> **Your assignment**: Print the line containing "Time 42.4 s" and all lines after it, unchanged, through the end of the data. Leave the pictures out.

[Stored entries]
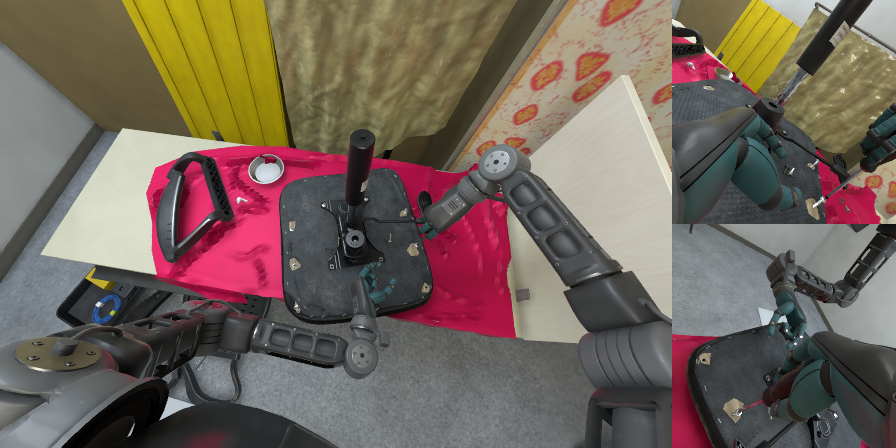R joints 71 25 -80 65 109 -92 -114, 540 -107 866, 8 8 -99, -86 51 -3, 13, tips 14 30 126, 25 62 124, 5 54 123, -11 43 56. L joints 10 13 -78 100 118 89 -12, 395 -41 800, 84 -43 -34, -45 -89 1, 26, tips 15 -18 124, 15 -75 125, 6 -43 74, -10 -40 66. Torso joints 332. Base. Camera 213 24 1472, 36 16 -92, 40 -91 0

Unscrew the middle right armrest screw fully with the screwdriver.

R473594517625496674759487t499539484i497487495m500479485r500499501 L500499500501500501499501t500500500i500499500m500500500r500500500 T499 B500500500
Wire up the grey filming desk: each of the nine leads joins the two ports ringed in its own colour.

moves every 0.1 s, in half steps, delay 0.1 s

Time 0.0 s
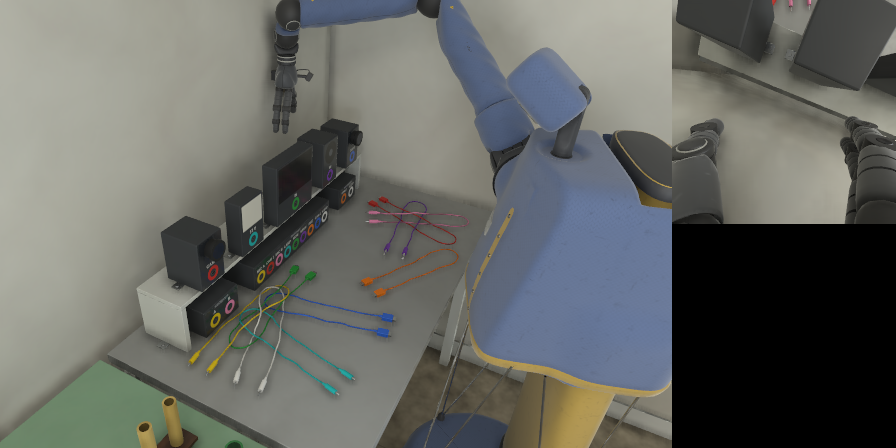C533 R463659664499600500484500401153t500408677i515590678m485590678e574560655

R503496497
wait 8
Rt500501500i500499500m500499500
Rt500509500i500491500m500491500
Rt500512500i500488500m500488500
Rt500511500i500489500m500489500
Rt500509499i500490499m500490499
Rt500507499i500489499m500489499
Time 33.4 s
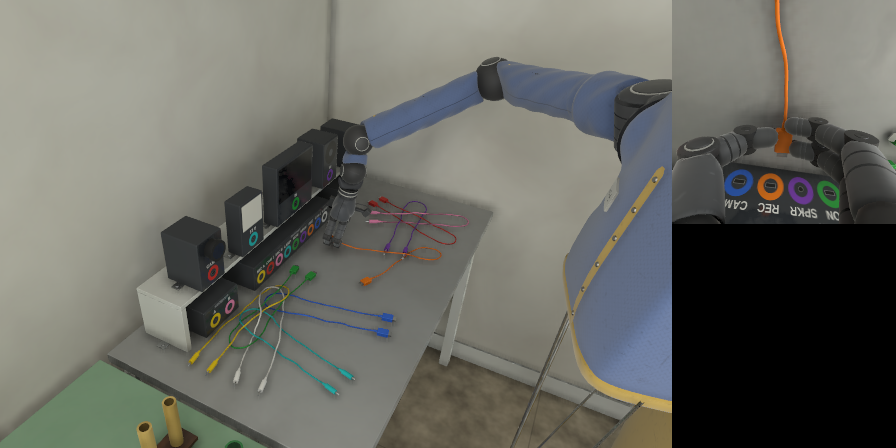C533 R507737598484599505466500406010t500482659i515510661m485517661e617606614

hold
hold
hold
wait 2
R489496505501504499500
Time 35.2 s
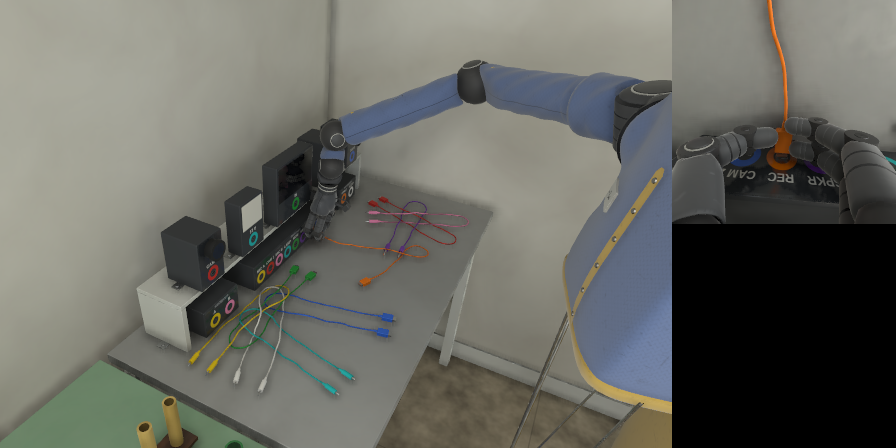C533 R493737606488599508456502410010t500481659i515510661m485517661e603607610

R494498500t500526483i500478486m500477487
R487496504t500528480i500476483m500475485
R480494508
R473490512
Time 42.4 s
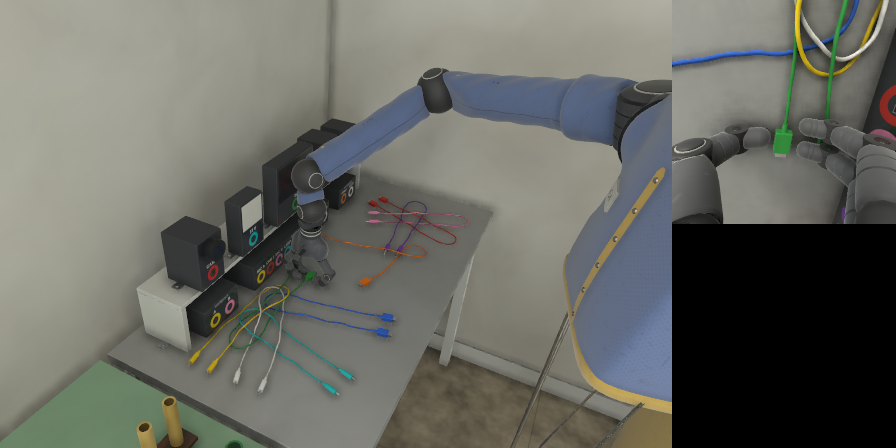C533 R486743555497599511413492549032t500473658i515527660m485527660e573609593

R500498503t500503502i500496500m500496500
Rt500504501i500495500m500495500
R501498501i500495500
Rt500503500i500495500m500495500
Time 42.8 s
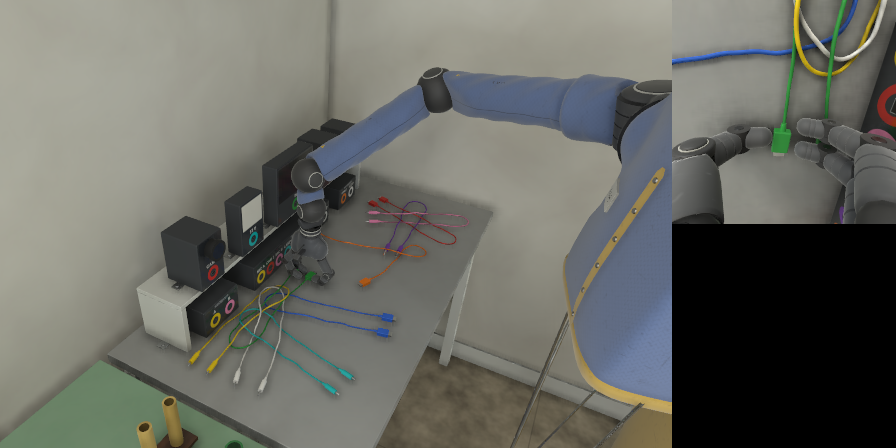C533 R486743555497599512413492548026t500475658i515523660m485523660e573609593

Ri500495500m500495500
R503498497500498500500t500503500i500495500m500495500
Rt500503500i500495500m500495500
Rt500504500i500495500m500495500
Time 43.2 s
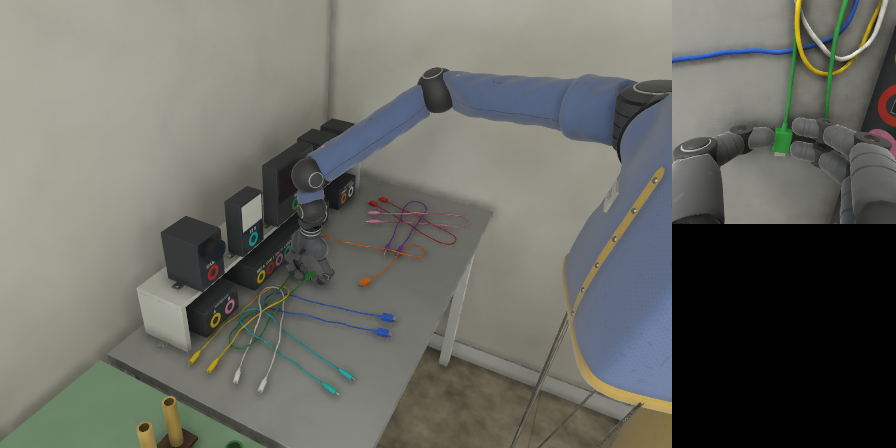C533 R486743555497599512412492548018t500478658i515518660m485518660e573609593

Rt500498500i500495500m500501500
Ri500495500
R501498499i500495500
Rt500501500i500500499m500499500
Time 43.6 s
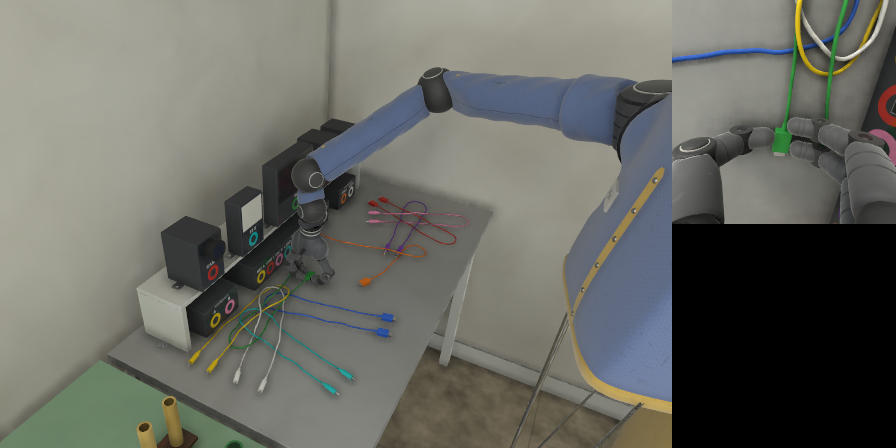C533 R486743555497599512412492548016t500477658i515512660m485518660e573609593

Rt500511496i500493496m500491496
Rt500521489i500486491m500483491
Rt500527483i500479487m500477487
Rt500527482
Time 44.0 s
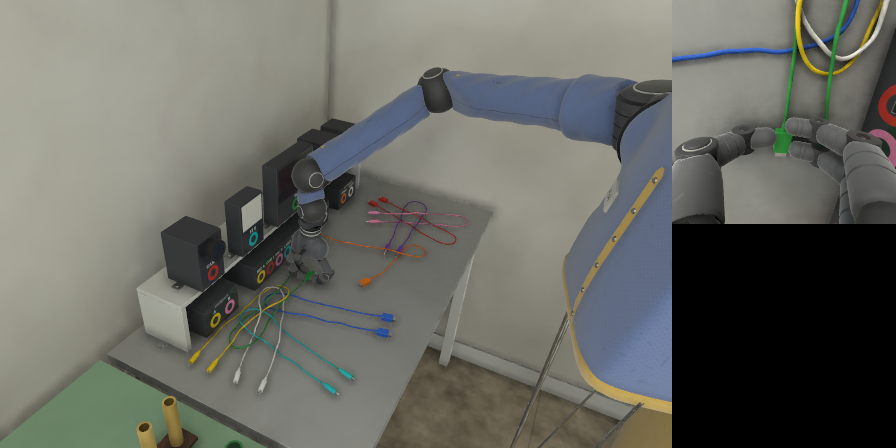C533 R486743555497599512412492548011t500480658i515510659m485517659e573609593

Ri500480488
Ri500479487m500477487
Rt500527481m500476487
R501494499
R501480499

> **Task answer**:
Time 42.4 s
C533 R486743555497599511413492549032t500473658i515527660m485527660e573609593

R500498503t500503502i500496500m500496500
Rt500504501i500495500m500495500
R501498501i500495500
Rt500503500i500495500m500495500
Time 42.8 s
C533 R486743555497599512413492548026t500475658i515523660m485523660e573609593

Ri500495500m500495500
R503498497500498500500t500503500i500495500m500495500
Rt500503500i500495500m500495500
Rt500504500i500495500m500495500
Time 43.2 s
C533 R486743555497599512412492548018t500478658i515518660m485518660e573609593

Rt500498500i500495500m500501500
Ri500495500
R501498499i500495500
Rt500501500i500500499m500499500
Time 43.6 s
C533 R486743555497599512412492548016t500477658i515512660m485518660e573609593

Rt500511496i500493496m500491496
Rt500521489i500486491m500483491
Rt500527483i500479487m500477487
Rt500527482
Time 44.0 s
C533 R486743555497599512412492548011t500480658i515510659m485517659e573609593

Ri500480488
Ri500479487m500477487
Rt500527481m500476487
R501494499
R501480499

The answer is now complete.